Enable Datadog tracing

Problem: you want every MCP call traced in Datadog APM with mcp.* attributes. Spans should show up in the same dashboards your other services use.

Solution: point mcpgw at your Datadog Agent’s OTLP/HTTP receiver. The Agent forwards spans to Datadog over its existing pipe — no separate ingestion path.
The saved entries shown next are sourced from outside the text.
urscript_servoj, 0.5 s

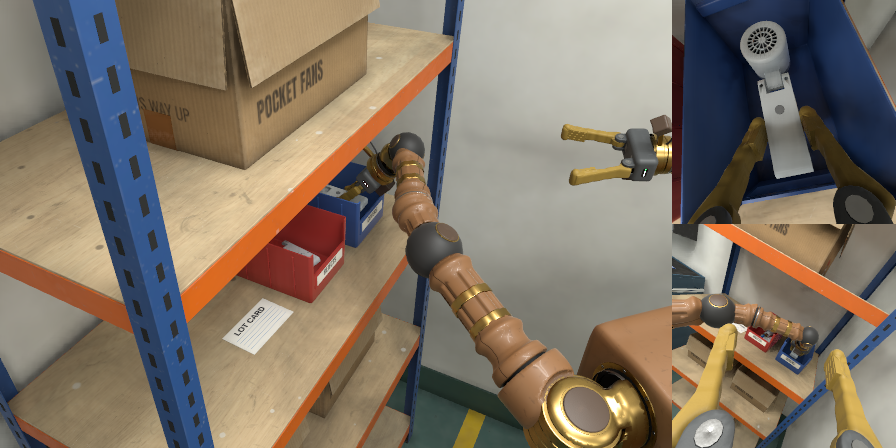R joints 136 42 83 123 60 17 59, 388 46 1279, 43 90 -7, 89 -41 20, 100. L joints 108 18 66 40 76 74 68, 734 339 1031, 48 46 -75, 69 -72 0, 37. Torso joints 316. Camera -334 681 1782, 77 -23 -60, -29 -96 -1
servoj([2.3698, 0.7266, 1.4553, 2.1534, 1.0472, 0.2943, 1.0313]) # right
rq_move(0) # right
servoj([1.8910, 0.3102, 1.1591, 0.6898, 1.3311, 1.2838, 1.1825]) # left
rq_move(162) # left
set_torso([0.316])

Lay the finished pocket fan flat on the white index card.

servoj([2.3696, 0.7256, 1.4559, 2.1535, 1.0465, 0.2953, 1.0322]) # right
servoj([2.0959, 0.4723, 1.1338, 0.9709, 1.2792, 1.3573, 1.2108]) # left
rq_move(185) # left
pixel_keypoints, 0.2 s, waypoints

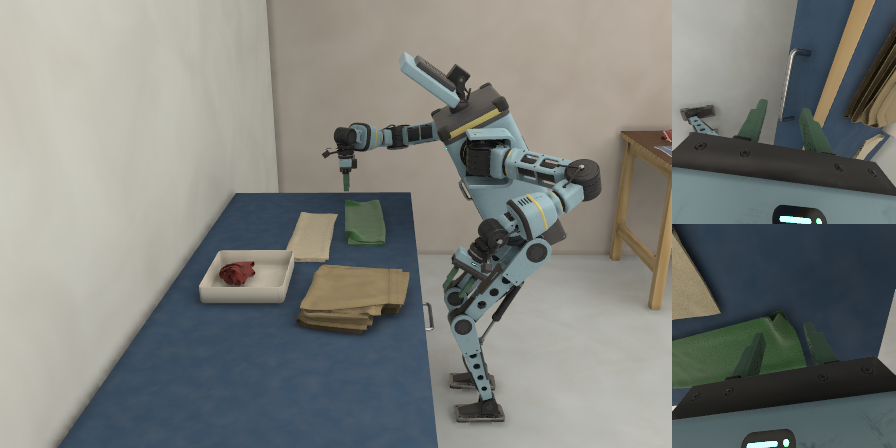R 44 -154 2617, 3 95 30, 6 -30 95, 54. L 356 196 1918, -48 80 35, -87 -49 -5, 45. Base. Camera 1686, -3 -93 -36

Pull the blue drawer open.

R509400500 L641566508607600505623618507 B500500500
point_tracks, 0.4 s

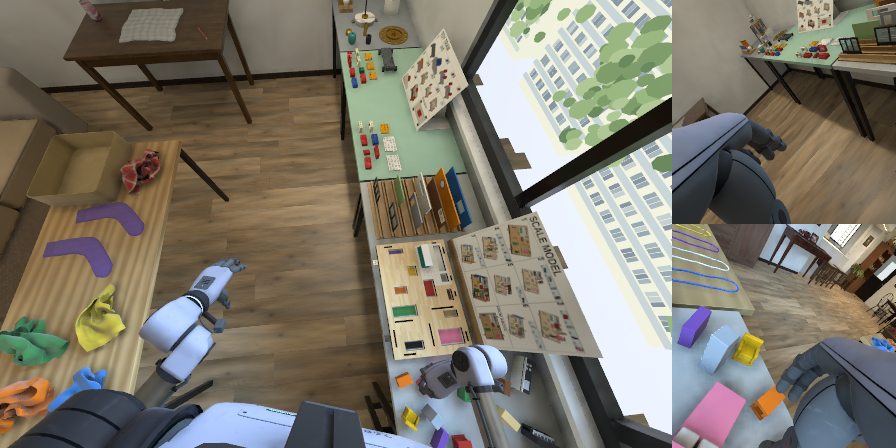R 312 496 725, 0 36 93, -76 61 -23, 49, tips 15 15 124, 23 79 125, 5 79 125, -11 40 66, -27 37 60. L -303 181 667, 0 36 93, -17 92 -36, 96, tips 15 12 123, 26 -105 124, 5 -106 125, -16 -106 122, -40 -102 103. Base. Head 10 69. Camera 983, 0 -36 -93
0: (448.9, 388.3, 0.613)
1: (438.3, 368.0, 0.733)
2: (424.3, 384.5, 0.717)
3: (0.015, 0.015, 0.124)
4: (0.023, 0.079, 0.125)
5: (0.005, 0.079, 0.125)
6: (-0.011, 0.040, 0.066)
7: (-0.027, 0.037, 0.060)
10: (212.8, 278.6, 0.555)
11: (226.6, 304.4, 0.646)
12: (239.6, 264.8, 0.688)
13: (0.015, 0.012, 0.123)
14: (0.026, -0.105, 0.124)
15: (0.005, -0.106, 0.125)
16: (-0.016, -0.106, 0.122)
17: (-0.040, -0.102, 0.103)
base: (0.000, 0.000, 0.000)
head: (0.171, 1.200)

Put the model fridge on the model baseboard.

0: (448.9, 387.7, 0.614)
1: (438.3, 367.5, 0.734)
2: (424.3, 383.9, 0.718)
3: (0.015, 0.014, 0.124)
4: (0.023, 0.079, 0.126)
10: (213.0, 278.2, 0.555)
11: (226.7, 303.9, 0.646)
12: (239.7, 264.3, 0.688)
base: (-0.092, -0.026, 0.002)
On the Datadog Agent — enable OTLP/HTTP

In datadog.yaml:

otlp_config:
  receiver:
    protocols:
      http:
        endpoint: 0.0.0.0:4318

Or, with environment variables (Helm chart, container):

DD_OTLP_CONFIG_RECEIVER_PROTOCOLS_HTTP_ENDPOINT=0.0.0.0:4318

Restart the Agent. Confirm the receiver is up:

curl -s -o /dev/null -w "%{http_code}\n" -X POST http://<agent>:4318/v1/traces
# Expect 415 (the receiver is up but rejects an empty body) — anything else means mis-wired

On mcpgw — point at the receiver

telemetry:
  customer:
    enabled: true
    endpoint: http://datadog-agent:4318      # bare host:port — /v1/traces is appended
    service_name: mcpgw                       # appears in Datadog APM service list
    resource_attrs:                           # optional: arbitrary OTel resource attrs
      env: production
      version: v1.0.0
      team: platform

Restart the gateway (telemetry endpoint is not hot-reloadable). Within ~10 seconds of the next request, spans appear in Datadog APM under service mcpgw.

What the spans look like

Every JSON-RPC call produces one span:

  • Name: mcp.tools.call (or mcp.tools.list, mcp.resources.read, etc.)
  • Kind: SERVER (inbound)
  • Attributes: mcp.method, mcp.tool.name, mcp.session.id, mcp.transport, mcp.upstream, mcp.policy.decision, mcp.payload.bytes_in/out

Outbound calls to the upstream are recorded as CLIENT child spans, so you see end-to-end latency: client → gateway → upstream → gateway → client.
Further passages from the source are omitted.